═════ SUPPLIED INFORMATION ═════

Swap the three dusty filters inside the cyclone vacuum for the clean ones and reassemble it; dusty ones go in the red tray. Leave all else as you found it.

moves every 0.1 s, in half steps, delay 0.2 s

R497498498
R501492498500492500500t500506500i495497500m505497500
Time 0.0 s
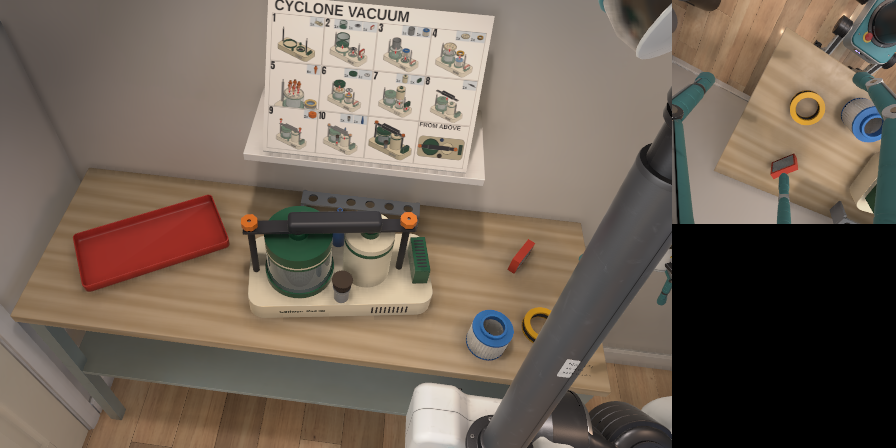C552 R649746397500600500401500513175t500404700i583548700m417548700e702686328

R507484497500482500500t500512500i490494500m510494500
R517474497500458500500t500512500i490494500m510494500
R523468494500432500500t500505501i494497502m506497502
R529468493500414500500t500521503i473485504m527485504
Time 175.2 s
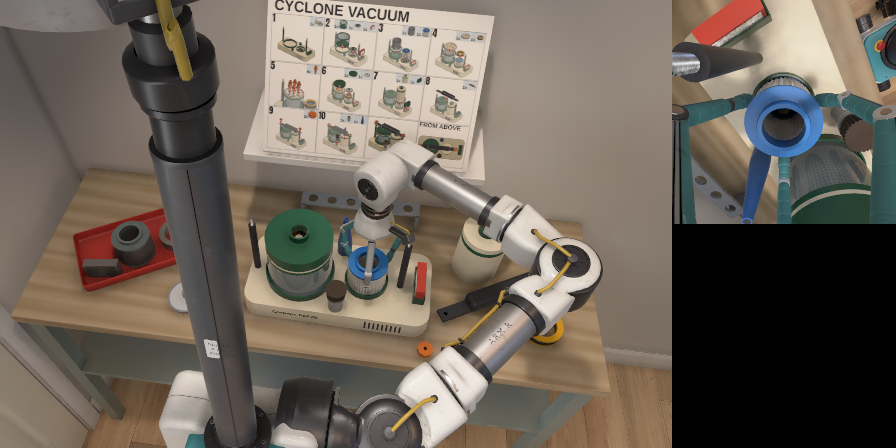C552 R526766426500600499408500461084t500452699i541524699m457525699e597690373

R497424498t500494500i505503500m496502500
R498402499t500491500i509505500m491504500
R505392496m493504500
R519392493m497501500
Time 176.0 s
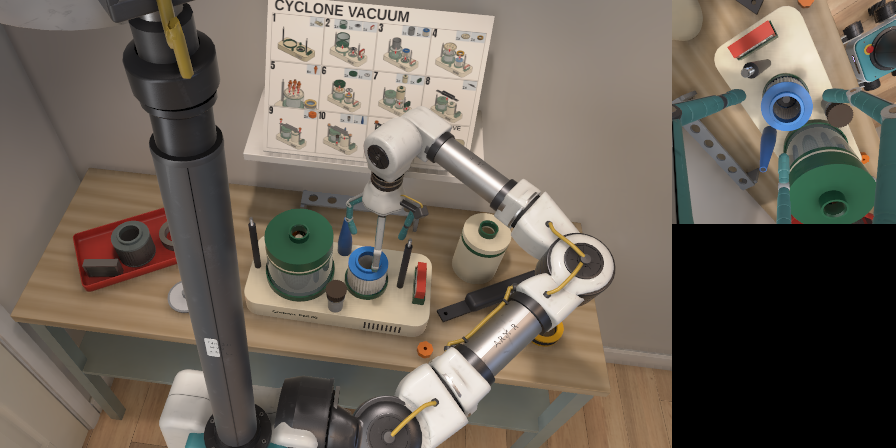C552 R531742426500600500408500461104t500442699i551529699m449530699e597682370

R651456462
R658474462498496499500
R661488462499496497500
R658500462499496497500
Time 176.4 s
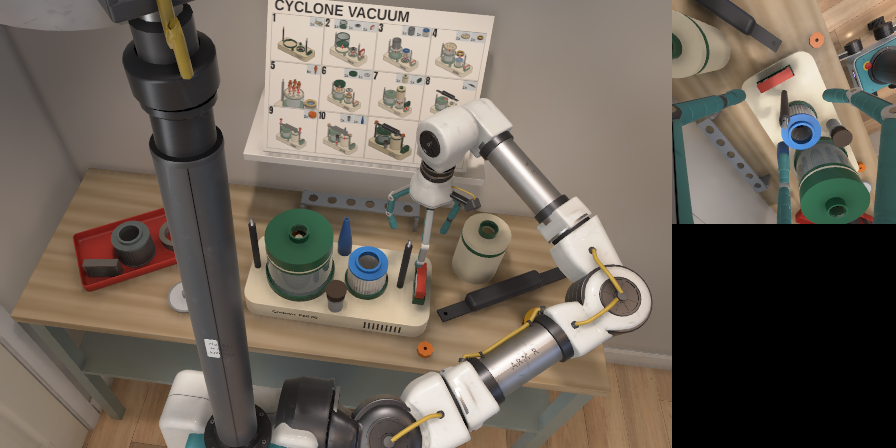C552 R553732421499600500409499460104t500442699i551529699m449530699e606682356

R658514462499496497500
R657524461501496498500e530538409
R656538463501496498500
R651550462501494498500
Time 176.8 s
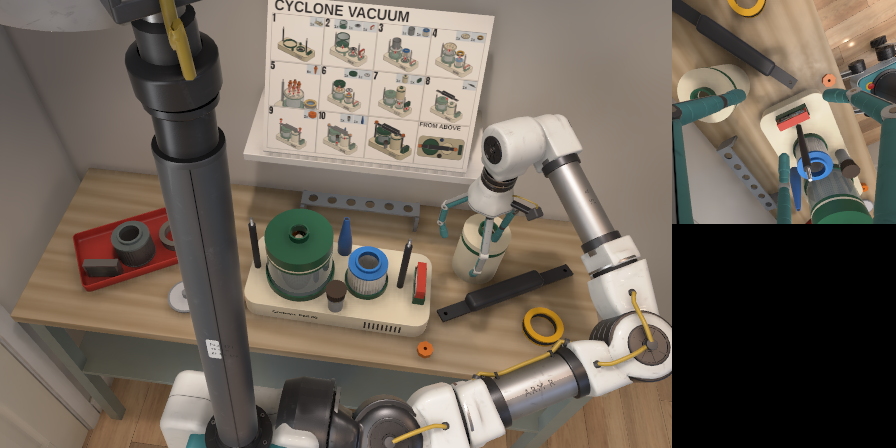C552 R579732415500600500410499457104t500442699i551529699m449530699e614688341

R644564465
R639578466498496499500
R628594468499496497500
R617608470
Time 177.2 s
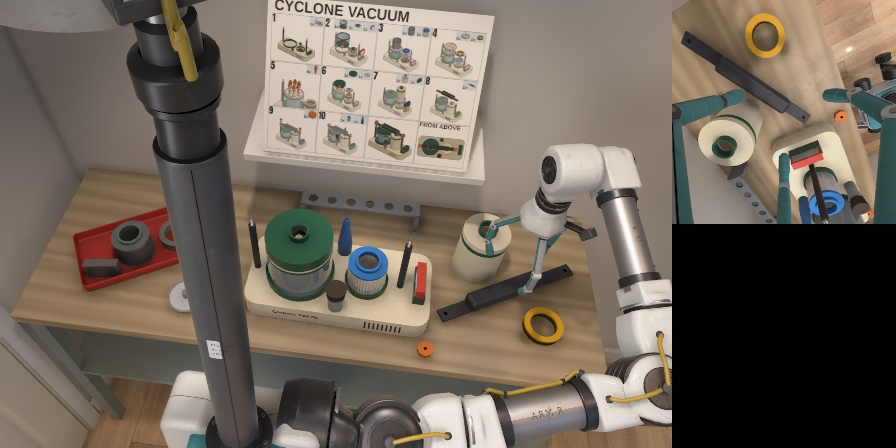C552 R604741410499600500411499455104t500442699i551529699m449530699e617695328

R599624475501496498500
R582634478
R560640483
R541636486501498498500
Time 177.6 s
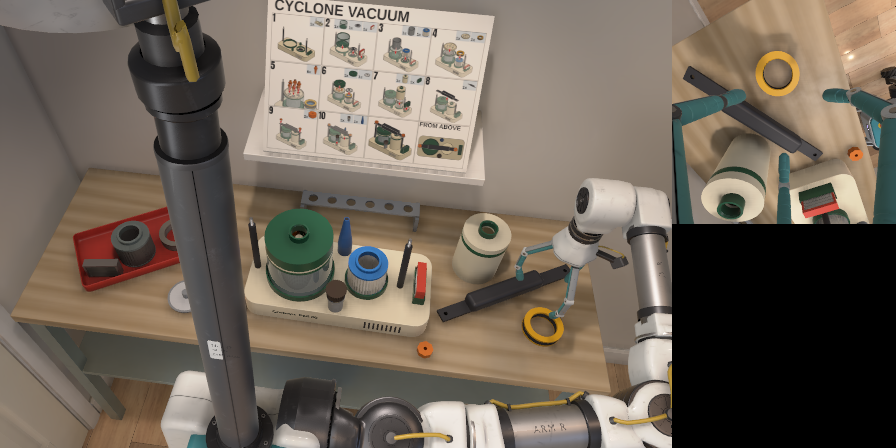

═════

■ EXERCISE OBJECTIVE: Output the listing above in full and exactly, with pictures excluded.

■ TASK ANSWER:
Swap the three dusty filters inside the cyclone vacuum for the clean ones and reassemble it; dusty ones go in the red tray. Leave all else as you found it.

moves every 0.1 s, in half steps, delay 0.2 s

R497498498
R501492498500492500500t500506500i495497500m505497500
Time 0.0 s
C552 R649746397500600500401500513175t500404700i583548700m417548700e702686328

R507484497500482500500t500512500i490494500m510494500
R517474497500458500500t500512500i490494500m510494500
R523468494500432500500t500505501i494497502m506497502
R529468493500414500500t500521503i473485504m527485504
Time 175.2 s
C552 R526766426500600499408500461084t500452699i541524699m457525699e597690373

R497424498t500494500i505503500m496502500
R498402499t500491500i509505500m491504500
R505392496m493504500
R519392493m497501500
Time 176.0 s
C552 R531742426500600500408500461104t500442699i551529699m449530699e597682370

R651456462
R658474462498496499500
R661488462499496497500
R658500462499496497500
Time 176.4 s
C552 R553732421499600500409499460104t500442699i551529699m449530699e606682356

R658514462499496497500
R657524461501496498500e530538409
R656538463501496498500
R651550462501494498500
Time 176.8 s
C552 R579732415500600500410499457104t500442699i551529699m449530699e614688341

R644564465
R639578466498496499500
R628594468499496497500
R617608470
Time 177.2 s
C552 R604741410499600500411499455104t500442699i551529699m449530699e617695328

R599624475501496498500
R582634478
R560640483
R541636486501498498500
Time 177.6 s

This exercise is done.